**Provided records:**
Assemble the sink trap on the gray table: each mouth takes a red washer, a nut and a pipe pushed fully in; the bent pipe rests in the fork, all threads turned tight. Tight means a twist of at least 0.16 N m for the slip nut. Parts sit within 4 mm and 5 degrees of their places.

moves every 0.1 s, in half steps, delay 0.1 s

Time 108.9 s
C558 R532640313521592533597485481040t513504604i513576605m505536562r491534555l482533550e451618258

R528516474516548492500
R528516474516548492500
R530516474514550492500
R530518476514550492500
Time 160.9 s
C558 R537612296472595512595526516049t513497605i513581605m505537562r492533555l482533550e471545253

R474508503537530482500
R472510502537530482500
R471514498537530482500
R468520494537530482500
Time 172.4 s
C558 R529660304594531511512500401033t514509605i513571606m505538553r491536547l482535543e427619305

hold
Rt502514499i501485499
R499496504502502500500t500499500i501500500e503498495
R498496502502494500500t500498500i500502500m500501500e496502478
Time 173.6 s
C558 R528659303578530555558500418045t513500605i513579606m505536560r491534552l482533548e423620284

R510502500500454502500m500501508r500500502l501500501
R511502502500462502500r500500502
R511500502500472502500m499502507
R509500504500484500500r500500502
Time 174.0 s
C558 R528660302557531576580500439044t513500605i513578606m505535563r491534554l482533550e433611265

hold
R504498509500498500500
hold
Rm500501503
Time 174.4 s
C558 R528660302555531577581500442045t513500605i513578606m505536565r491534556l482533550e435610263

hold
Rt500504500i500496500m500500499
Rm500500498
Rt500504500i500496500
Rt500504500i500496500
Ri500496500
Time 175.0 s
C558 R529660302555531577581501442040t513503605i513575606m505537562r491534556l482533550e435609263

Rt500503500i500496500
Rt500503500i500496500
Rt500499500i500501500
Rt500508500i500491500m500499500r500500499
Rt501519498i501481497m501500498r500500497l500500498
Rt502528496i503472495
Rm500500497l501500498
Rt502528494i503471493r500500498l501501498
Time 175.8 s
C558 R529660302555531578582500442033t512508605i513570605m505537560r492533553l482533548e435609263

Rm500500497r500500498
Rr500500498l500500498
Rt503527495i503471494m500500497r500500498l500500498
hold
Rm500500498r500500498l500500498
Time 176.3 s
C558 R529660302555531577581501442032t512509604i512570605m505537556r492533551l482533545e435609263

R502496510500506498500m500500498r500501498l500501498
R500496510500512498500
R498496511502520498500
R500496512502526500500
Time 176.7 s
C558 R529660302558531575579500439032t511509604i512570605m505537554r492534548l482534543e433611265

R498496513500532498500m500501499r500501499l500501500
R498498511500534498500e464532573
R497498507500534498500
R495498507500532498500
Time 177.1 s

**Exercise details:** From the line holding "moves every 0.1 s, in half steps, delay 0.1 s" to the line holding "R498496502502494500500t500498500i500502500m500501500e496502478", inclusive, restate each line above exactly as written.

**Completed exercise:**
moves every 0.1 s, in half steps, delay 0.1 s

Time 108.9 s
C558 R532640313521592533597485481040t513504604i513576605m505536562r491534555l482533550e451618258

R528516474516548492500
R528516474516548492500
R530516474514550492500
R530518476514550492500
Time 160.9 s
C558 R537612296472595512595526516049t513497605i513581605m505537562r492533555l482533550e471545253

R474508503537530482500
R472510502537530482500
R471514498537530482500
R468520494537530482500
Time 172.4 s
C558 R529660304594531511512500401033t514509605i513571606m505538553r491536547l482535543e427619305

hold
Rt502514499i501485499
R499496504502502500500t500499500i501500500e503498495
R498496502502494500500t500498500i500502500m500501500e496502478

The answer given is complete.